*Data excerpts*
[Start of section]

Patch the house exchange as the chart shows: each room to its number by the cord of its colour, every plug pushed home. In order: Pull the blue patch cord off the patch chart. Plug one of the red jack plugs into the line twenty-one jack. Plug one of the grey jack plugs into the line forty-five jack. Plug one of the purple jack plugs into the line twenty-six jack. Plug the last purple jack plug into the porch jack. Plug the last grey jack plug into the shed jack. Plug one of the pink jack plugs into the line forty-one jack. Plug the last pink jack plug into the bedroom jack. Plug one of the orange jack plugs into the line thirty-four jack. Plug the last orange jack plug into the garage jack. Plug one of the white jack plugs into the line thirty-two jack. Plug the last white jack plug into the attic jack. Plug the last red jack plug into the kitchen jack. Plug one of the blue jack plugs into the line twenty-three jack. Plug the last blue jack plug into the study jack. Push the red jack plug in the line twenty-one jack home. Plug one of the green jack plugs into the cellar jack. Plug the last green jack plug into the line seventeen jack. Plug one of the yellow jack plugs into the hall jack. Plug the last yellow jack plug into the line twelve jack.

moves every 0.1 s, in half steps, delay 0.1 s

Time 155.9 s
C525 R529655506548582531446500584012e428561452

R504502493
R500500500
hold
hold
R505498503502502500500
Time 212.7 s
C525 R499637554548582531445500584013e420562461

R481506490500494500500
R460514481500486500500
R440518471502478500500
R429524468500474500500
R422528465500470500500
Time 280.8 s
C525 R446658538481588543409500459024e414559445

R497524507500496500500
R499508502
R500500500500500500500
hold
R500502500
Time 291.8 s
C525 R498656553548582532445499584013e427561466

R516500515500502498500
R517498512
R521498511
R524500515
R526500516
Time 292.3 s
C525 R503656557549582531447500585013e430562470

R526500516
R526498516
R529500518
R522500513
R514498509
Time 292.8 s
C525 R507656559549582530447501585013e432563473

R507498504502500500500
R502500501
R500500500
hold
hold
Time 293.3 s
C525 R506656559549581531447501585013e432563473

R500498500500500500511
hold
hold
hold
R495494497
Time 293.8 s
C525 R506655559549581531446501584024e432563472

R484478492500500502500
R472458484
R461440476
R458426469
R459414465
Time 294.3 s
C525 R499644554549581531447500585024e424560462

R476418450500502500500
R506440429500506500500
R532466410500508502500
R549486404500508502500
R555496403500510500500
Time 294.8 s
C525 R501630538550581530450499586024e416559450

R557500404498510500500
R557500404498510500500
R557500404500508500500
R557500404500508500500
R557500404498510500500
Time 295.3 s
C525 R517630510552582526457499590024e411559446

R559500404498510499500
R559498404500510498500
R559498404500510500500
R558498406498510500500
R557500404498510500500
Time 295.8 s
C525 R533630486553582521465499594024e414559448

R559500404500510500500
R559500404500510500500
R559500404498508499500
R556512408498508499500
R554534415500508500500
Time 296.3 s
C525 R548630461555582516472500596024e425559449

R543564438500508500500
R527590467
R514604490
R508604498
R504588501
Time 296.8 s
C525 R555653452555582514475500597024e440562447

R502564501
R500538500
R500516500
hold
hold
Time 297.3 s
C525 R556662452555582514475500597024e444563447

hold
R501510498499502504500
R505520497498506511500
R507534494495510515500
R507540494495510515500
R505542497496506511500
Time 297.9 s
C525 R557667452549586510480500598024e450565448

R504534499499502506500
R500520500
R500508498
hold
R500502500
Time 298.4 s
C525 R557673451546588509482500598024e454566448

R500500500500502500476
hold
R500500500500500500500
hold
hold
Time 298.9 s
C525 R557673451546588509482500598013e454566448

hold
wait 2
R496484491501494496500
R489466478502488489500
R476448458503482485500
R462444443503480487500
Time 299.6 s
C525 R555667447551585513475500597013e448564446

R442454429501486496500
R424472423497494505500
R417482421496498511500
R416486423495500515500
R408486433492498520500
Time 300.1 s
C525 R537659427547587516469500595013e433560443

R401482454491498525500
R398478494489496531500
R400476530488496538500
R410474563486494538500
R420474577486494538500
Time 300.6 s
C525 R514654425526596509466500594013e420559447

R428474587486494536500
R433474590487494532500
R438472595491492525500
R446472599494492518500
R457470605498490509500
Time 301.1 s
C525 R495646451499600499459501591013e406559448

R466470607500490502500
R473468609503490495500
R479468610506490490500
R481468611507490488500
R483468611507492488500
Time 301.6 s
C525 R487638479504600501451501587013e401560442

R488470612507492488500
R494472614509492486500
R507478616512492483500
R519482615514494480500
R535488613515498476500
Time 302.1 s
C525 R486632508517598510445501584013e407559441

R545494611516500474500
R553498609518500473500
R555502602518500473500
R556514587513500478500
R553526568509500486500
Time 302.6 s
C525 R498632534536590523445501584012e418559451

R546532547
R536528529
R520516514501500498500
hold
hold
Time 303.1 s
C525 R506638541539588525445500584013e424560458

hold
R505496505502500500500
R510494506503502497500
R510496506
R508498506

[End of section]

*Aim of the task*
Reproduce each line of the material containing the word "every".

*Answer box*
Patch the house exchange as the chart shows: each room to its number by the cord of its colour, every plug pushed home. In order: Pull the blue patch cord off the patch chart. Plug one of the red jack plugs into the line twenty-one jack. Plug one of the grey jack plugs into the line forty-five jack. Plug one of the purple jack plugs into the line twenty-six jack. Plug the last purple jack plug into the porch jack. Plug the last grey jack plug into the shed jack. Plug one of the pink jack plugs into the line forty-one jack. Plug the last pink jack plug into the bedroom jack. Plug one of the orange jack plugs into the line thirty-four jack. Plug the last orange jack plug into the garage jack. Plug one of the white jack plugs into the line thirty-two jack. Plug the last white jack plug into the attic jack. Plug the last red jack plug into the kitchen jack. Plug one of the blue jack plugs into the line twenty-three jack. Plug the last blue jack plug into the study jack. Push the red jack plug in the line twenty-one jack home. Plug one of the green jack plugs into the cellar jack. Plug the last green jack plug into the line seventeen jack. Plug one of the yellow jack plugs into the hall jack. Plug the last yellow jack plug into the line twelve jack.
moves every 0.1 s, in half steps, delay 0.1 s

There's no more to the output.